Student writers crafting poetry, making literary art

The poetry scene, while hidden in plain sight to some, has been expanding recently. Even though one may not be aware of the different student writers in the school, there are some poets who are weaving and crafting their own pieces of literary art.

Sophomore Claire Newman won the Poetry Out Loud contest on Jan. 18, 2018, and advanced on to the state competition. She performed the poems “Monet Refuses the Operation” by Lisel Mueller, and “Rondeau” by Leigh Hunt. Newman also often writes her own poems.

“Poetry’s my primary creative outlet,” Newman said. “Poetry specifically helps me express emotions that I wouldn’t necessarily be able to discuss or talk about or express in art, and it also gives me something that I can share and that people can understand. I try to channel my strongest emotions in words and I usually write them by collecting the poetic phrases I spontaneously think of throughout the day, and incorporate them into the poem.”

Another poet who has attracted attention for her performance is senior Sarah Saead. Her poems often invoke religious metaphor. She performed her self-written poem “Holy Love” in the January poetry slam.

“I watched the crucifixion scene from “The Passion of the Christ” for the first time sometime last year,” Saead said. “I started writing about my initial reaction to it, and I gradually came back to it. I would leave it, and then I would come back to it, and I referenced the Bible a lot for scriptural backing for why or how the crucifixion happened and how Jesus handled it. The night before the poetry slam, I pulled together all my different tidbits from my Google Docs and my actual journal and just consolidated it all into the format it is now.”

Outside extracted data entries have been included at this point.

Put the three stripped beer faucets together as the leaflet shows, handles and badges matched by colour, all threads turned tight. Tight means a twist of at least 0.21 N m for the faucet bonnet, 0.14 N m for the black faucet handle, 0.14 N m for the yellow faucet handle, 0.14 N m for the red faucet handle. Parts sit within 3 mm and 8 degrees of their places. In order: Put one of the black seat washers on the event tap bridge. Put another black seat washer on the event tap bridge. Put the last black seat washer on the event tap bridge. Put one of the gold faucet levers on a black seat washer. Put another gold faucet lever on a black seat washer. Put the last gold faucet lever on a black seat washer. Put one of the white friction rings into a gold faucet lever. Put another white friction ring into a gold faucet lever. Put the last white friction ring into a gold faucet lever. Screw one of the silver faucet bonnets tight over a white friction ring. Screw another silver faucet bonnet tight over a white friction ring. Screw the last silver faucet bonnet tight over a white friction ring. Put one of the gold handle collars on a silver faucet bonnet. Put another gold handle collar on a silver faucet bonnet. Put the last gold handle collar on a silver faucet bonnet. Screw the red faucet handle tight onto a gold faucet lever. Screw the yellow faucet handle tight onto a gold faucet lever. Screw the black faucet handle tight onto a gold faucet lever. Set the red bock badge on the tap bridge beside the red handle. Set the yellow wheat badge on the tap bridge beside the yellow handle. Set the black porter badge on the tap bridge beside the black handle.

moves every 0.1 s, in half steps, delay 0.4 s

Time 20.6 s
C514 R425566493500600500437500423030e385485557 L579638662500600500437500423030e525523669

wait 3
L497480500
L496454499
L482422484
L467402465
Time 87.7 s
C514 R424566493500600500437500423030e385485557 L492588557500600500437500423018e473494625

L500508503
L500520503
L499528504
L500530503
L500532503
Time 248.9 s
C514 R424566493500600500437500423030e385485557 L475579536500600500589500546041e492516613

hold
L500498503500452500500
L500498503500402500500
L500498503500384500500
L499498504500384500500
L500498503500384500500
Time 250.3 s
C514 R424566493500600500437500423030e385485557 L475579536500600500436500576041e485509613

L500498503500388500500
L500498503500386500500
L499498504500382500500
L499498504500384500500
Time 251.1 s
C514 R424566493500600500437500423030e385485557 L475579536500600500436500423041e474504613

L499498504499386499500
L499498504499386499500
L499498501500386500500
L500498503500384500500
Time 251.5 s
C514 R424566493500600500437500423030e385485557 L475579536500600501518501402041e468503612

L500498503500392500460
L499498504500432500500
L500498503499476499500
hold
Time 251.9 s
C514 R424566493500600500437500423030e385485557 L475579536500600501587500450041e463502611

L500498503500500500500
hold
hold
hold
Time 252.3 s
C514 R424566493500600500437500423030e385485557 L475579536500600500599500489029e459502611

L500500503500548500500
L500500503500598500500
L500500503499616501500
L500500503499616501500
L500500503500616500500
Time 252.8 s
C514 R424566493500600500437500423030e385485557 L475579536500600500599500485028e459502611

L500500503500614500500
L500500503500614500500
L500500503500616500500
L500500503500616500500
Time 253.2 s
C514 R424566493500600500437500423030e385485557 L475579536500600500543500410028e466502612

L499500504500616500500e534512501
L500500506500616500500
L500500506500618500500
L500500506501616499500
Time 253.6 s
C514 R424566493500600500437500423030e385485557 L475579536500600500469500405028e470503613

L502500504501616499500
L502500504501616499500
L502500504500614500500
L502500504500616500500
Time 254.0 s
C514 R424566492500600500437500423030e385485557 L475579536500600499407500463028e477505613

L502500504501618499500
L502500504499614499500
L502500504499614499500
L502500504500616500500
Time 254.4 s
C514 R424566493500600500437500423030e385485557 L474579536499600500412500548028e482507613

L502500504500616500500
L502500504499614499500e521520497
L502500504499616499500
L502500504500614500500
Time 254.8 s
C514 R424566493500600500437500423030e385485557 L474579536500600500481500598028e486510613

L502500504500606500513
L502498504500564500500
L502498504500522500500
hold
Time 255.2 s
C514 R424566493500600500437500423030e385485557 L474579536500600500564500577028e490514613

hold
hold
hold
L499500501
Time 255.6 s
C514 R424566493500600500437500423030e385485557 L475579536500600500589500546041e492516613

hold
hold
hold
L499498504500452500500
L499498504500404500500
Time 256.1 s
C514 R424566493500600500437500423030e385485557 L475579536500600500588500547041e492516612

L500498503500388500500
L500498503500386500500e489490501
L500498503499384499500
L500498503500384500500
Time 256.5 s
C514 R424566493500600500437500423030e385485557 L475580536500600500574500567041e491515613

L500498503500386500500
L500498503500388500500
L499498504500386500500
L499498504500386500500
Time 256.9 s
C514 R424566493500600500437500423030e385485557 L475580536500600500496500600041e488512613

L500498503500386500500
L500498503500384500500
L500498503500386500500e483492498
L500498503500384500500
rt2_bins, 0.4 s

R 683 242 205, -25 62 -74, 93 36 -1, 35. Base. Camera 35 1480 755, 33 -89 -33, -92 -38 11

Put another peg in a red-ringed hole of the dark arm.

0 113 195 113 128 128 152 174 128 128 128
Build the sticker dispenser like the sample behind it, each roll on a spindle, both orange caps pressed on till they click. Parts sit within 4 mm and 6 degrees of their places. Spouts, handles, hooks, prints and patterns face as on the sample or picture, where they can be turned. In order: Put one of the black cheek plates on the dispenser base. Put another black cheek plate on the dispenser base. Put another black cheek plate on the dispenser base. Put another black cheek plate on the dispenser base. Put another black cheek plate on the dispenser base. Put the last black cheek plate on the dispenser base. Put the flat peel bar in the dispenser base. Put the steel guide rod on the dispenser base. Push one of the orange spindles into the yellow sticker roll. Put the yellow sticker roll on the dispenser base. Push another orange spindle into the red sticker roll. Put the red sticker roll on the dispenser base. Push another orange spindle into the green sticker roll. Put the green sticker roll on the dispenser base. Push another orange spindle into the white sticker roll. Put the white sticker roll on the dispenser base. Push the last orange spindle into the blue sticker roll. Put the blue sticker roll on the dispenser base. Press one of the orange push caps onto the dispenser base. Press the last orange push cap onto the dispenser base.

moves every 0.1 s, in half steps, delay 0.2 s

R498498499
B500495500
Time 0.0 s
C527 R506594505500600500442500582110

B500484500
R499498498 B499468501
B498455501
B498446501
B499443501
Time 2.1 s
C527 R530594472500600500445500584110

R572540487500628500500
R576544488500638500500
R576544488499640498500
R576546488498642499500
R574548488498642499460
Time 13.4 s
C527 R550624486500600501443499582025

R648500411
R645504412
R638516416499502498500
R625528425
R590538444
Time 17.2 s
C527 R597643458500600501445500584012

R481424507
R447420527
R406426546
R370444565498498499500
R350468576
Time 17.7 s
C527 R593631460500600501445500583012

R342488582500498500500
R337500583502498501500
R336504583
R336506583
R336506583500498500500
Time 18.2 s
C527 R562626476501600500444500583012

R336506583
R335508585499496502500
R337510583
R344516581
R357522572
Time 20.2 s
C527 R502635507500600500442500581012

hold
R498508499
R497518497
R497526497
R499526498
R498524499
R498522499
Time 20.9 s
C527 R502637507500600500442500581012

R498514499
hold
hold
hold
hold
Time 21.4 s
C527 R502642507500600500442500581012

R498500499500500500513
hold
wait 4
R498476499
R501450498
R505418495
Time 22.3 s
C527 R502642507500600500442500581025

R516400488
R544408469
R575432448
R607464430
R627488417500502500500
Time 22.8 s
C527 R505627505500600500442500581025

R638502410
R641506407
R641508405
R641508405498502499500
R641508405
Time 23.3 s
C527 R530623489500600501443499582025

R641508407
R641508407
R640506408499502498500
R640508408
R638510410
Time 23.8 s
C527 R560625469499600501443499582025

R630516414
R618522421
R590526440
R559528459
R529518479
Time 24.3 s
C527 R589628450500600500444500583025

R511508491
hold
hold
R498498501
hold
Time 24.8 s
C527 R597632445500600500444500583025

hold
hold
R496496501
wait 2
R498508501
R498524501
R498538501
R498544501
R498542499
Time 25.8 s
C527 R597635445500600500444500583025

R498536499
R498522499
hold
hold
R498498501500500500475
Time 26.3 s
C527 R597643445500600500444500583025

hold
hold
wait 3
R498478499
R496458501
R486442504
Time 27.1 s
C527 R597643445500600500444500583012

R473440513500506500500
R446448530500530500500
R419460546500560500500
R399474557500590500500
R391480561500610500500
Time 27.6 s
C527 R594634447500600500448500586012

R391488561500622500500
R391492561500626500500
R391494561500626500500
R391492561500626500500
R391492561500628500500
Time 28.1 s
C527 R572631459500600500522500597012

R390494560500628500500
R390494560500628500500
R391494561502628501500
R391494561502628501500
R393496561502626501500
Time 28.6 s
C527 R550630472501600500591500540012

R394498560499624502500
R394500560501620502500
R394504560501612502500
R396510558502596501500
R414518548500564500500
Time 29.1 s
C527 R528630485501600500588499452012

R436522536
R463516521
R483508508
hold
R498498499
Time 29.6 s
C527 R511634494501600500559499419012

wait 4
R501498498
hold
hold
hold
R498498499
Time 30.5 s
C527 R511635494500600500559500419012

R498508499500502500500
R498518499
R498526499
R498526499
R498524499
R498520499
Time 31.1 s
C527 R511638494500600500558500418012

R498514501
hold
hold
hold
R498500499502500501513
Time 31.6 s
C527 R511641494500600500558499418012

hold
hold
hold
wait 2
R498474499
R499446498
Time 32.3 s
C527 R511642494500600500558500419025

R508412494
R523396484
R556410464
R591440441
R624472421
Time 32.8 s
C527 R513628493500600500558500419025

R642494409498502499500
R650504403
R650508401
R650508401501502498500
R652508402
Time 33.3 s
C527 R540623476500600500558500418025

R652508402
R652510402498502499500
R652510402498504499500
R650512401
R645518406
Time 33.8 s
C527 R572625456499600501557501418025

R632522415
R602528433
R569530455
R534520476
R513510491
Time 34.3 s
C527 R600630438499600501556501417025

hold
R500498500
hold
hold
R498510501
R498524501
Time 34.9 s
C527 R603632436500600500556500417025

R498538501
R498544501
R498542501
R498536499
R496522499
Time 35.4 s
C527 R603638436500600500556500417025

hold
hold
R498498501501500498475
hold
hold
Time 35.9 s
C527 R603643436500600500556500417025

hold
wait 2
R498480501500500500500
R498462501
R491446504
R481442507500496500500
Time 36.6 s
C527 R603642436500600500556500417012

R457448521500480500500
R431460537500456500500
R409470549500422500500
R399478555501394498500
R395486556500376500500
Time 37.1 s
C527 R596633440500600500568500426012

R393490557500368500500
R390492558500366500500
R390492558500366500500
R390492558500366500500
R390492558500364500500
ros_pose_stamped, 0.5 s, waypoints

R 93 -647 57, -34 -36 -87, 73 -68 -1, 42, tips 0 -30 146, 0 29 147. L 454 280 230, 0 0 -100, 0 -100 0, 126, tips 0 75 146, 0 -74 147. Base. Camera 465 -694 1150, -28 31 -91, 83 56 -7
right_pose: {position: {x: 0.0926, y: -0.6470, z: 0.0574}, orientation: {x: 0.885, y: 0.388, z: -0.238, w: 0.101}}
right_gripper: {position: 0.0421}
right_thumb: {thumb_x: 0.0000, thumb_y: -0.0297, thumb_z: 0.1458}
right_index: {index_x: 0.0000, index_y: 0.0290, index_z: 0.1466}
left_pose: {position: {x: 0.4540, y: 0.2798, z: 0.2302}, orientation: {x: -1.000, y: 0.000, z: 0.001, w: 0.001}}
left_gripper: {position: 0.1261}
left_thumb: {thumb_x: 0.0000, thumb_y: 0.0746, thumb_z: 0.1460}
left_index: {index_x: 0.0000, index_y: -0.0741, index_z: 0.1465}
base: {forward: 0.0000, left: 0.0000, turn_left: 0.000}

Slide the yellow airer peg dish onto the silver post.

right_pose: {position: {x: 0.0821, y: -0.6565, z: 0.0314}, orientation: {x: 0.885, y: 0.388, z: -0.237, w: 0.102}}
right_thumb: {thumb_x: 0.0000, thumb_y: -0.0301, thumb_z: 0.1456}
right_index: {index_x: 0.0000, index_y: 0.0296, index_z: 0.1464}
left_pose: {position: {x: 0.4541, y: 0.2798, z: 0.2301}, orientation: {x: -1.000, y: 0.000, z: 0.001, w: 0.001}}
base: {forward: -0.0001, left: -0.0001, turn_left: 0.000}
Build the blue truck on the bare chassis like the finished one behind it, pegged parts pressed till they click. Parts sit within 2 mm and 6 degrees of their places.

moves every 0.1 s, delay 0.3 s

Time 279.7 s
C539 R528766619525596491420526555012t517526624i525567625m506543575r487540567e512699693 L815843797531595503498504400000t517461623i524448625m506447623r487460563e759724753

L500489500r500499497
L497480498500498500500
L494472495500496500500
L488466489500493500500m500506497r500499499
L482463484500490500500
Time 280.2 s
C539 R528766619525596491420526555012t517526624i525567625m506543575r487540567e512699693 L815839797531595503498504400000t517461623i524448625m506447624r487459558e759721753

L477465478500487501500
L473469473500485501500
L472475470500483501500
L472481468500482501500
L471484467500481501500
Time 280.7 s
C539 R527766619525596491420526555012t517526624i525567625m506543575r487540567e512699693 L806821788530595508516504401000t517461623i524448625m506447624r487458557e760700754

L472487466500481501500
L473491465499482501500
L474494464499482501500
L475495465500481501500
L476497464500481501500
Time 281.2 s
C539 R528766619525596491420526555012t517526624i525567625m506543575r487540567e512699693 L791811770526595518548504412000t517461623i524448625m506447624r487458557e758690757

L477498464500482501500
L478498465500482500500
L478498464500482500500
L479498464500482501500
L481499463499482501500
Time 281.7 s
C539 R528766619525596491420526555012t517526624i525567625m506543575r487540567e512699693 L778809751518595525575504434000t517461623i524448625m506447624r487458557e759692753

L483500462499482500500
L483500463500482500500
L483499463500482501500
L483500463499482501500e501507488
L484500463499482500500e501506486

The popularity of poetry among students has gained more and more traction over time. According to English teacher Sarah Hechlik, the poetry scene has just recently gained a larger following and more of a community backing.

“I think in the last three years, the poetry scene has really grown,” Hechlik said. “Even in the last five years, it’s really grown. The English teachers specifically went to a training and met the creators of “Louder than a Bomb”, and since then we’ve really seen what a poetry slam can do and showcasing student voices can do, and then we started the slam at Dow High and the writer’s workshop.”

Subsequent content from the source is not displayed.